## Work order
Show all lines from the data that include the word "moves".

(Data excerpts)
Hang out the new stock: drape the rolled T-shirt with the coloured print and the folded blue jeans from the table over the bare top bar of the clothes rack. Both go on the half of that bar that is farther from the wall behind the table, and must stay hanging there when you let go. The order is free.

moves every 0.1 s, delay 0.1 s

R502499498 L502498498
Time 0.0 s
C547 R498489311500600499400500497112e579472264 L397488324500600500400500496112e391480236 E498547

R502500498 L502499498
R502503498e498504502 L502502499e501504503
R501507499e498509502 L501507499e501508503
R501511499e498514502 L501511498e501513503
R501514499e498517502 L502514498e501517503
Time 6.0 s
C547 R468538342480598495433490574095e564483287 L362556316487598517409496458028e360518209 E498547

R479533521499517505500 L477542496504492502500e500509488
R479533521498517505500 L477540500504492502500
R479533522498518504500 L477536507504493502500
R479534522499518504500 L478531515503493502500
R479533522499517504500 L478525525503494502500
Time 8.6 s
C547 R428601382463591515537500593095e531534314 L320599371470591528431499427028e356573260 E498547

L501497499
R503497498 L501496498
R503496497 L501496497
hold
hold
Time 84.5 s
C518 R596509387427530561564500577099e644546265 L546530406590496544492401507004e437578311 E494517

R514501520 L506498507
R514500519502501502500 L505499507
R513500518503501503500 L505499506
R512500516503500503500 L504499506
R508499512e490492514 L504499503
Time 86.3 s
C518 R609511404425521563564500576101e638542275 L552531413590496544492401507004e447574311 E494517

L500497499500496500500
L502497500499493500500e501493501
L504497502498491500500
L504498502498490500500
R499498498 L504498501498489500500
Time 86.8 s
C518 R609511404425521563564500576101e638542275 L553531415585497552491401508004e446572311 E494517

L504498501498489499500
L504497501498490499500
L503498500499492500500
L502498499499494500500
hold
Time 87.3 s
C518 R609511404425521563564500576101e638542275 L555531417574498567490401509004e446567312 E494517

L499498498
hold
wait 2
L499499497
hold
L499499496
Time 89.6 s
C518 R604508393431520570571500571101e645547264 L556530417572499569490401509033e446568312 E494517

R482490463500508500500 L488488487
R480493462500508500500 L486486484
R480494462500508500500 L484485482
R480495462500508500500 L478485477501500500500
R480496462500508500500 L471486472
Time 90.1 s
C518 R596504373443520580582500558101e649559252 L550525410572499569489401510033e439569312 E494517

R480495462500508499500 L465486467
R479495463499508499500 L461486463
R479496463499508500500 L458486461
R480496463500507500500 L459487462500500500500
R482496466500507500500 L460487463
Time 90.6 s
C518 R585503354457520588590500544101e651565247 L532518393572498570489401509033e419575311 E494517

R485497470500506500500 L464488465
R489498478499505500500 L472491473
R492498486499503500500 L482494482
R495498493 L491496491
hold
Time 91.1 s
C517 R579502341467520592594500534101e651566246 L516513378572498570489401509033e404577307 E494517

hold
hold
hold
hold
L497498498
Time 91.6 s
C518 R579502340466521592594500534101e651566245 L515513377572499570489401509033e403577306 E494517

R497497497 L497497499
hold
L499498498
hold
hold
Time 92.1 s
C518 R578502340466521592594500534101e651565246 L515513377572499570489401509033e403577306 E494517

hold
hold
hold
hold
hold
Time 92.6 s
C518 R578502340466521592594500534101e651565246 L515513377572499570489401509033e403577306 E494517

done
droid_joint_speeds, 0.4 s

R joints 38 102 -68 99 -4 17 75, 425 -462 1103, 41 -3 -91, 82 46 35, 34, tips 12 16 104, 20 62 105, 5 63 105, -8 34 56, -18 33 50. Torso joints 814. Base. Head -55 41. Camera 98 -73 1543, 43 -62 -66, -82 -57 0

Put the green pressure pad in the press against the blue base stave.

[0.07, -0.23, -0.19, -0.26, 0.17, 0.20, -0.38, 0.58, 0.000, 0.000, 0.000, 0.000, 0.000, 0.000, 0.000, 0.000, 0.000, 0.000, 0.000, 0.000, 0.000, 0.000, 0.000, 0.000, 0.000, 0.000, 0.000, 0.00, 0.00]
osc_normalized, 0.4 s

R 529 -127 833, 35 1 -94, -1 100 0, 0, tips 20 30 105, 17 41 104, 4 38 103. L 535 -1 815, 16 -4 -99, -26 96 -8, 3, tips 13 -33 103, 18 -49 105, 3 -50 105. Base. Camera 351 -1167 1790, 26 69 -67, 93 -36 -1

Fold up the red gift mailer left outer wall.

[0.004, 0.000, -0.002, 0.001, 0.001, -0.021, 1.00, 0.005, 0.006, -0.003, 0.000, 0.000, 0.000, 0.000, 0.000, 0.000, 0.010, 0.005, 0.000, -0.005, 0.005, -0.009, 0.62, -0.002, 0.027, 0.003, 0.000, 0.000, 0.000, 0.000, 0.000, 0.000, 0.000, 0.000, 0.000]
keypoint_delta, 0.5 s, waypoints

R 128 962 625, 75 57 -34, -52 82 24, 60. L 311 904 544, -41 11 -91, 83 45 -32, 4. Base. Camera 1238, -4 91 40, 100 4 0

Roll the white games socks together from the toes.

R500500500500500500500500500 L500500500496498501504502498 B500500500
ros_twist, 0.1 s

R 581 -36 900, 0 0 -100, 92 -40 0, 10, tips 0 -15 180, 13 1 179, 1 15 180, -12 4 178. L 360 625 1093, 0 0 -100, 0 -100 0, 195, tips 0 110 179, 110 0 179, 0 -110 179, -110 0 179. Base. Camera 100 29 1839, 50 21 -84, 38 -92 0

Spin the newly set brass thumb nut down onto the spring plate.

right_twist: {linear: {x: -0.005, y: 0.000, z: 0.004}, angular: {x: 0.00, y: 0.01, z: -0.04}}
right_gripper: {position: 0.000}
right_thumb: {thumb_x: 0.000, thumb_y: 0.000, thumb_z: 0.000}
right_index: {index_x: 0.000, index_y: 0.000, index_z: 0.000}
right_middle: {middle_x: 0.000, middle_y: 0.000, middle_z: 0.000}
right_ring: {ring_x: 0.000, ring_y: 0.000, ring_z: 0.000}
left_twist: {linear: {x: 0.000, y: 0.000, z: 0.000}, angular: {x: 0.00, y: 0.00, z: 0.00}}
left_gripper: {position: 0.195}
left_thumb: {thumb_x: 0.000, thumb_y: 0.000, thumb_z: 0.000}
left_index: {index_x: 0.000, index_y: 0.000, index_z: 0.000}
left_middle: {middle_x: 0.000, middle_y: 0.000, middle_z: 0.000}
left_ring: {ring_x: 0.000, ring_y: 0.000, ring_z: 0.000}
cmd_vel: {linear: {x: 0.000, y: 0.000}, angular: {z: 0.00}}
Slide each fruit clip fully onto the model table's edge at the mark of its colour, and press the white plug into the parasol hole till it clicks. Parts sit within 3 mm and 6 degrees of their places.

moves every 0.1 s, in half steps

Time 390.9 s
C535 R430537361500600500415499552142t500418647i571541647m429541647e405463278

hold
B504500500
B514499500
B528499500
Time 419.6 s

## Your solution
moves every 0.1 s, delay 0.1 s
moves every 0.1 s, in half steps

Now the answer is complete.